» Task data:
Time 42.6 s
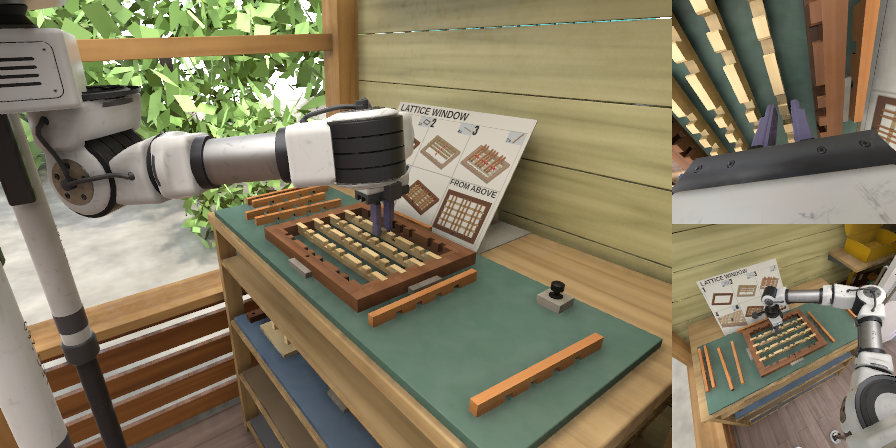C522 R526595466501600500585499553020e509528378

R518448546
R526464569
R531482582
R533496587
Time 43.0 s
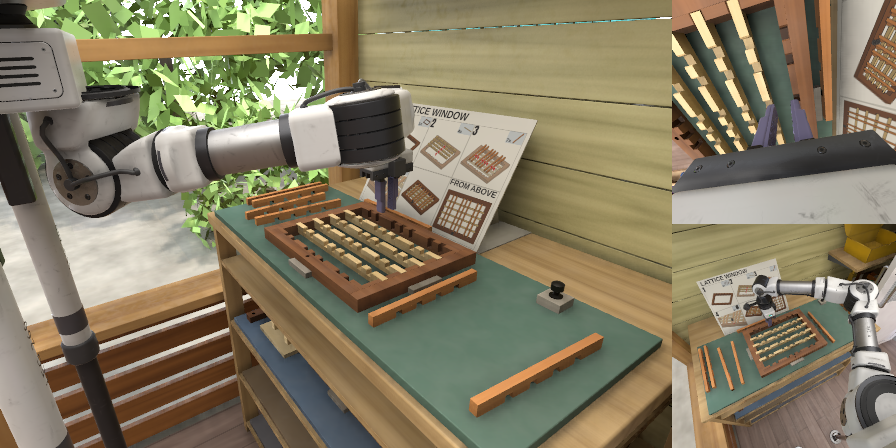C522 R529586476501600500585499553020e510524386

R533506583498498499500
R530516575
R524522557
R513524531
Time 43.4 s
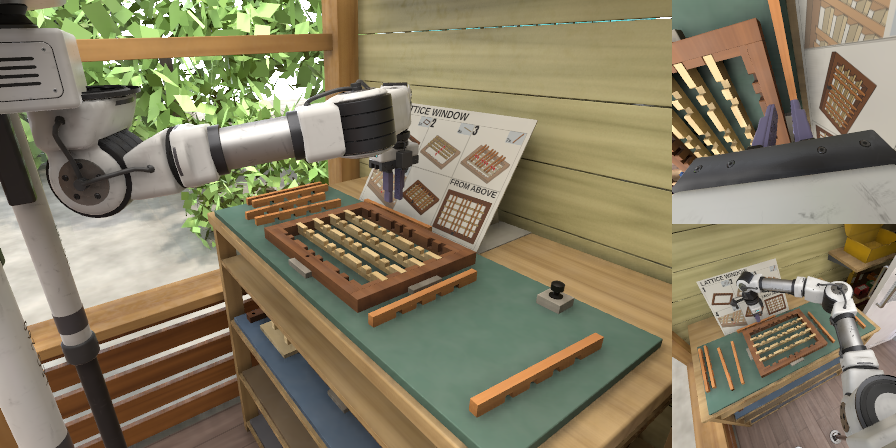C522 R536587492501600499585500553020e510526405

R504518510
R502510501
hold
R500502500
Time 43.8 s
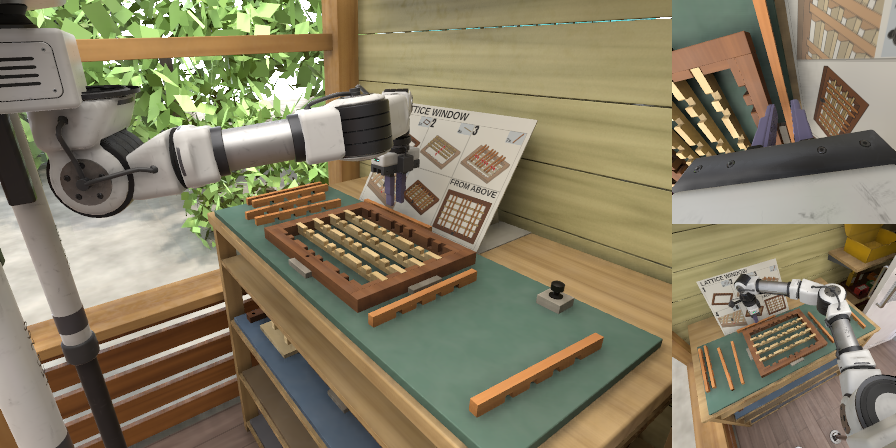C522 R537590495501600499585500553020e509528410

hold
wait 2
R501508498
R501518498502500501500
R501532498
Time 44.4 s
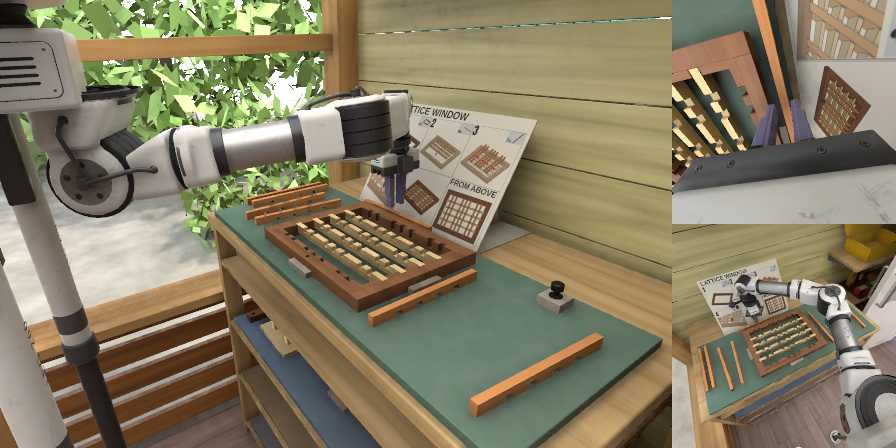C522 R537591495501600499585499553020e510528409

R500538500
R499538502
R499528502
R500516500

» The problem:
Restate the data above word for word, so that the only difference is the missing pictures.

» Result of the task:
Time 42.6 s
C522 R526595466501600500585499553020e509528378

R518448546
R526464569
R531482582
R533496587
Time 43.0 s
C522 R529586476501600500585499553020e510524386

R533506583498498499500
R530516575
R524522557
R513524531
Time 43.4 s
C522 R536587492501600499585500553020e510526405

R504518510
R502510501
hold
R500502500
Time 43.8 s
C522 R537590495501600499585500553020e509528410

hold
wait 2
R501508498
R501518498502500501500
R501532498
Time 44.4 s
C522 R537591495501600499585499553020e510528409

R500538500
R499538502
R499528502
R500516500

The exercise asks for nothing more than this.